Working with their former faculty advisor, Professor Sandrine Dudoit, and colleagues at a number of institutions in the U.S. and Europe, their tool of choice for this project was PSC’s NSF-funded Bridges-2 supercomputer. The scientists got time on Bridges-2 through an allocation from ACCESS, the NSF’s network of supercomputing resources, in which PSC is a leading member.
HOW PSC HELPED
The problem came down to the need to make cell clusters, defined by differences in their single-cell transcriptome sequencing (scRNA-Seq) fingerprints, as small as possible while remaining reproducible. They designed Dune, an implementation of their strategy using the popular R statistics software package, to take as its input rough clusters of cells defined by current computer-driven clustering methods, with somewhat arbitrary definitions set by humans. Dune would then mix and match the cells in these initial clusters to break them into clusters as small as possible until further mixing wouldn’t improve the clusters.
“[Dune is] definitely computationally intensive … [it] does an exhaustive search over pairs of clusters from within a given clustering [and searches] over every possible pair of, say, 100 clusters to see which ones could be merged, and which of those merges would be most optimal. I’ve tried running similar things on my laptop a couple of times, and it does not work … I think it would have been very, very difficult to do this without these sorts of computational resources.”

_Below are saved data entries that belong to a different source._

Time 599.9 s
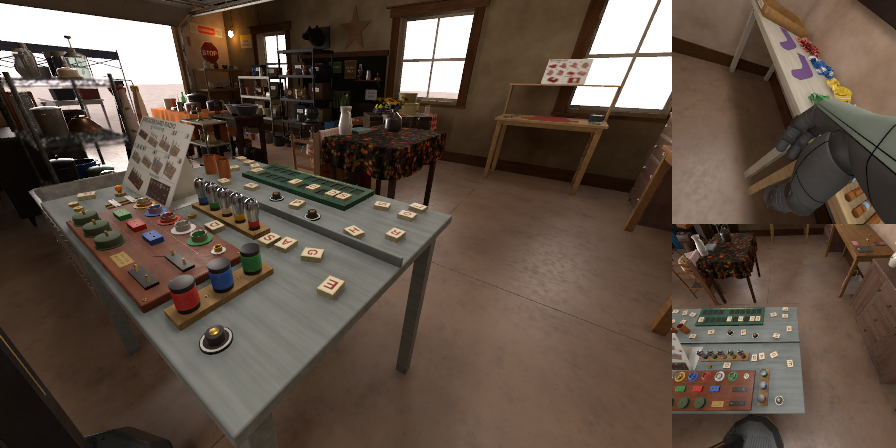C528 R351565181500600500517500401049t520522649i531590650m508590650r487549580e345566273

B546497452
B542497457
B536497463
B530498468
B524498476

— Kelly Street, University of Southern California
Bridges-2 proved an ideal place to run their software. The work required hundreds of different reshufflings of the clusters. Bridges-2’s hundreds of powerful computing nodes were able to run Dune in minutes rather than days. First using simulated data — so that the collaborators would know what the “ground truth” clusters were — Roux de Bézieux ran Dune using different input clusters of the same sets of cells.
The results were encouraging. Dune produced similar clusters regardless of how well or badly the input clusters sorted the data. It also automatically reached a stopping point at which the clusters couldn’t be improved on, again despite the quality of the input data. Best of all, the final clusters it produced agreed well with the ground truth of the simulated clusters.
Taking Dune to real scRNA-Seq data, the scientists then found that the software improved significantly on the performance of current methods, particularly those requiring more human or computer time for defining clusters. The team reported their results in the journal BMC Bioinformatics in May 2024. They’ve also made Dune available to other researchers through an open-source software package released through the Bioconductor Project and written using R.